Improving Fibrosis Outcomes With Metformin

April 13, 2018 updated by: Ottawa Hospital Research Institute

Improving Treatment and Liver Fibrosis Outcomes With Metformin in HCV-HIV Co-infected and HCV Mono-infected Patients With Insulin Resistance.

This study will evaluate the role of Metformin on liver fibrosis in HCV-HIV co-infected and HCV mono-infected patients with insulin resistance receiving DAA HCV treatment.

Study Overview

Status

Withdrawn

Conditions

Intervention / Treatment

Detailed Description

HCV antiviral therapy has evolved rapidly in recent years and access to these medications has improved. While SVR is associated with improved liver outcomes, the rate of liver fibrosis regression with SVR is variable and predictors of regression are not well established. In addition, achieving SVR in patients with cirrhosis does not necessarily prevent decompensation or eliminate the risk of HCC. A better understanding of the role insulin resistance and impaired glucose metabolism have on these outcomes in HCV patients who achieve SVR are needed.
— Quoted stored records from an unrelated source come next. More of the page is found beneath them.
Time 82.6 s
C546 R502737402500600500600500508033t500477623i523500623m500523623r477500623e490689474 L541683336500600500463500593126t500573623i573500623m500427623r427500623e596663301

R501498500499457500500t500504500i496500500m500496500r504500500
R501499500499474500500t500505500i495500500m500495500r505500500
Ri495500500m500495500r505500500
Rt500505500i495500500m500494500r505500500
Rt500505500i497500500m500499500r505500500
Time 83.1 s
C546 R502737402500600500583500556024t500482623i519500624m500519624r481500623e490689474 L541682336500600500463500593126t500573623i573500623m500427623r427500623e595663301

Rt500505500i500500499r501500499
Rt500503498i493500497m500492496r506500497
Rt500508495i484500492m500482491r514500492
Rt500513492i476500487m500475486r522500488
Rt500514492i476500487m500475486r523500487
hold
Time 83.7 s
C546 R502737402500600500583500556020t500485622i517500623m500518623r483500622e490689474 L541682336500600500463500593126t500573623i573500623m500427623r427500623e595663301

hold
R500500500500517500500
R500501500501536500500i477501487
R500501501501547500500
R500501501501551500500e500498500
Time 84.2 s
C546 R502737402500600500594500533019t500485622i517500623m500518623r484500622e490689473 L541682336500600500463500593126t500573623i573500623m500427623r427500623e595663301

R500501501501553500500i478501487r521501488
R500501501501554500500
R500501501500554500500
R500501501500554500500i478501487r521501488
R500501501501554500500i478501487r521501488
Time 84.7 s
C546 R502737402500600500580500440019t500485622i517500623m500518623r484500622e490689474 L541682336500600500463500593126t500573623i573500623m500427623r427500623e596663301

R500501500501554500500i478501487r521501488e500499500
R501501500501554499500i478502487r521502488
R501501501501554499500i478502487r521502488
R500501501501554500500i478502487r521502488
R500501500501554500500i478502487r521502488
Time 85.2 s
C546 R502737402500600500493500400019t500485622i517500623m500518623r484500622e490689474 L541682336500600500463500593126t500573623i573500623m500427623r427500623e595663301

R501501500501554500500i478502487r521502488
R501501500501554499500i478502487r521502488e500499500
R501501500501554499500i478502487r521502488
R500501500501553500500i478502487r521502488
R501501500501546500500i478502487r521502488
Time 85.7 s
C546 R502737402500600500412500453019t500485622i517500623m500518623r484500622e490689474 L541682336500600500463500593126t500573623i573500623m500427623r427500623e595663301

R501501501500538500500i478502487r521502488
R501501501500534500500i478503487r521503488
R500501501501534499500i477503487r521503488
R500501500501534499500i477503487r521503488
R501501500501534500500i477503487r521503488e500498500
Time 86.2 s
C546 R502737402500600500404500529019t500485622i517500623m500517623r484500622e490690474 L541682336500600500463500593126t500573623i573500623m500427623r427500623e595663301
Identifying and targeting potentially modifiable risk factors such as IR may be of significant importance in preventing progression of and promoting regression of liver fibrosis, reducing mortality and improving outcomes for HCV-HIV co-infected and HCV-mono-infected patients.

This proposed pilot study will be the first to evaluate the role of Metformin on liver fibrosis in HCV-HIV co-infected and HCV mono-infected patients with IR receiving DAA HCV treatment.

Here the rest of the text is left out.